Ils nous ont dit que comme nous étions des étrangers qui venions de loin, ils avaient dû demander à la rivière la permission de nous faire passer avec eux. Ils nous ont dit qu’ils avaient déjà jeté une pièce de cent francs dans la rivière avant qu’on monte sur le pont mais que maintenant qu’on était entré dans le pays, ce serait à nous de le faire la prochaine fois. Mon copain avait peur et voulait rentrer mais on a continué. L’autre rivière était aussi puissante, il fallait la passer à pied. On s’est déshabillé, on a mis les habits dans les sacs en plastique et on a été chercher de gros bâtons et puis on a jeté chacun une pièce dans l’eau avant de passer.

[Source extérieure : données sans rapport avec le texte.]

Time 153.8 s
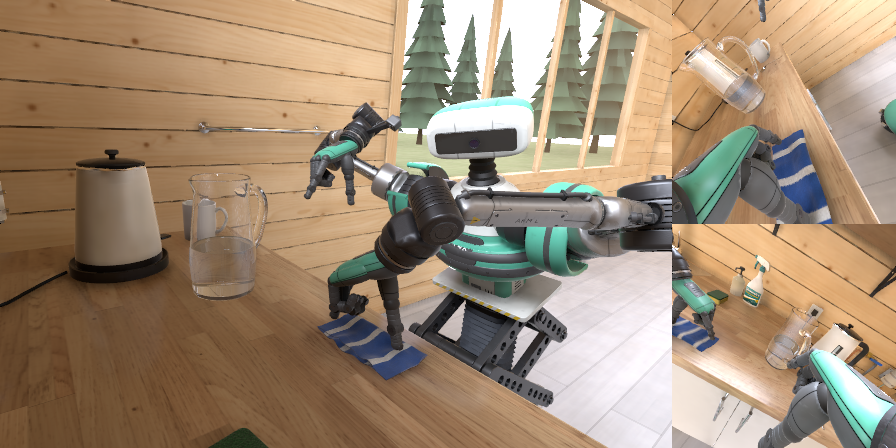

Un des guides nous a dit « Faites ce que je vous ai dit, n’ayez pas de crainte, vous êtes des étrangers mais vous ne l’êtes plus vraiment depuis que vous avez jeté les pièces dans l’eau mais faites attention tout de même, la rivière se met souvent en colère et elle a déjà emporté beaucoup d’étrangers en notre présence. Suivez bien les consignes, ne paniquez pas et restez bien accrochés à nous jusqu’à l’autre côté ». J’ai imploré le ciel et je me suis accroché à l’épaule de mon guide, mon sac se balançait au bout de mon bâton qui m’aidait à progresser pas à pas. L’eau nous arrivait jusqu’au cou, et on est finalement arrivé. La traversée avait duré exactement 26 minutes. Les guides sont partis car ils avaient leur business à faire et nous on s’est reposé. Après, les gens du village qui avaient été avertis de notre arrivée nous ont mis sur la bonne voie. On avait passé la frontière.

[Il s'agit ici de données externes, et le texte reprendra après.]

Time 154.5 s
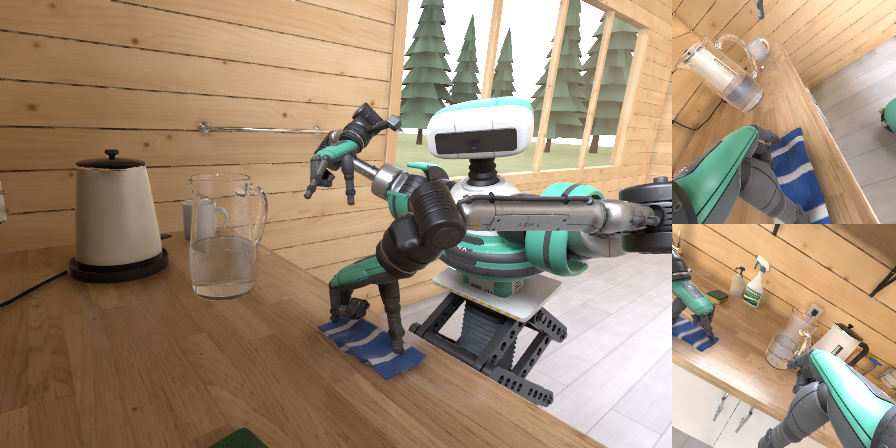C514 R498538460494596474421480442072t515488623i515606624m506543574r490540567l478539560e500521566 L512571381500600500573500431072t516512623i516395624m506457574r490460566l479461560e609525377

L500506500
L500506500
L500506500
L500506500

Cette fois-ci, on était seuls mais on savait quoi faire, on a suivi les consignes, on a jeté la pièce et on a passé le pont de liane comme d’habitude, on avait moins peur et de l’autre côté on a marché, on était arrivé dans la grande savane et peu après on arrivait dans la ville de Cross river au Nigeria....

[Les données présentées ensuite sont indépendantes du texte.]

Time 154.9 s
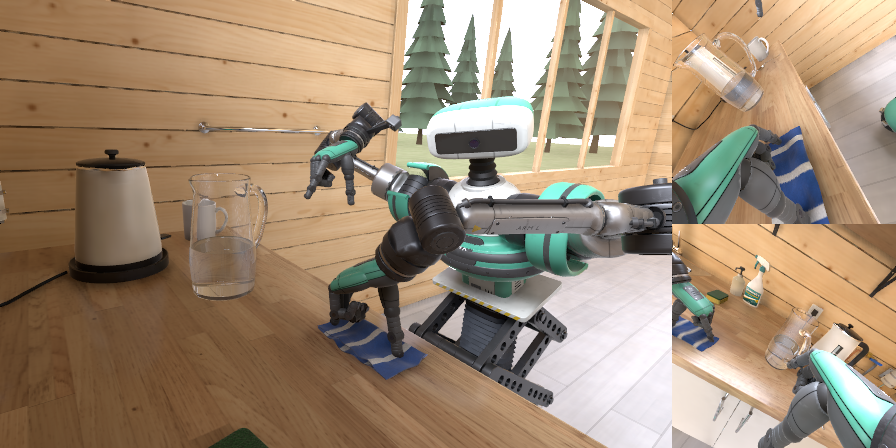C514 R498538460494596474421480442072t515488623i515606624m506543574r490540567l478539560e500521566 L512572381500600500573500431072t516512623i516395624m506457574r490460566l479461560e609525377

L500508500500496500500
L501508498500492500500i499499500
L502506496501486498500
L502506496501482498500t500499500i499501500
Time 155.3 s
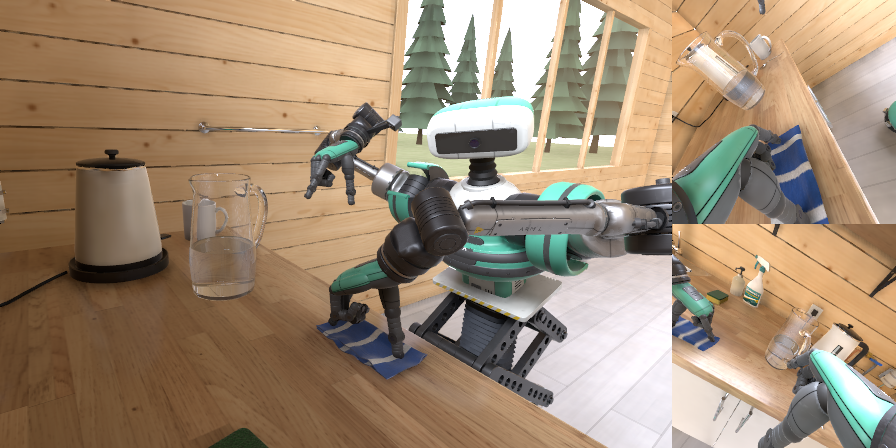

Dans les deux situations évoquées, les prières adressées aux puissances féminines salvatrices sont parvenues à transcender l’angoisse suscitée par la dangerosité perçue de ces lieux étrangers et inconnus. Les demandes de protection adressées à la Vierge Marie et à la déesse aquatique se sont exprimées par le rituel du chapelet égrené et de la pièce de monnaie lancée dans les flots grondants. Ces rituels ont un pouvoir immense et ne facilitent pas seulement le passage des obstacles naturels que représente la traversée dangereuse du désert puis celle du torrent qui sont aussi des frontières géopolitiques. Le petit rituel de la pièce jetée dans les flots grondants permet de se concilier les forces de la nature, de renforcer la confiance des passeurs et d’apaiser les angoisses des voyageurs. Ce rite de passage qui se fait en trois étapes fait glisser subtilement du doute à la confiance, de la peur à la sécurité et de l’étranger au familier. Dans les sociétés traditionnelles, les rituels d’initiation marquent l’entrée du jeune adolescent dans la communauté des adultes et le responsabilise afin qu’il assure la continuité de celle-ci. Ici, le rituel d’initiation imposé par le passeur marque l’entrée du nouveau-venu dans le groupe de ceux qui vont bientôt se définir comme des « clandos ». Il le responsabilise pour qu’il arrive à surmonter ses peurs et à assurer sa propre survie. En l’intronisant dans le monde de la clandestinité qui le fait affronter l’inconnu et le un danger, le passeur lui donne la première clé. La transmission du savoir-passer se fait par un apprentissage didactique, par paliers, et débute à l’insu même des nouveaux venus. Nous verrons tout au long de cette recherche que le parcours du transmigrant et de la transmigrante est fait d’associations ponctuelles et efficaces dont le caractère est transitoire et éphémère. Ce parcours est balisé par la présence de guides ou de passeurs expérimentés qui sont des intermédiaires avec les sociétés locales (dont ils sont parfois issus) mais dont la fonction même est passagère et transitoire.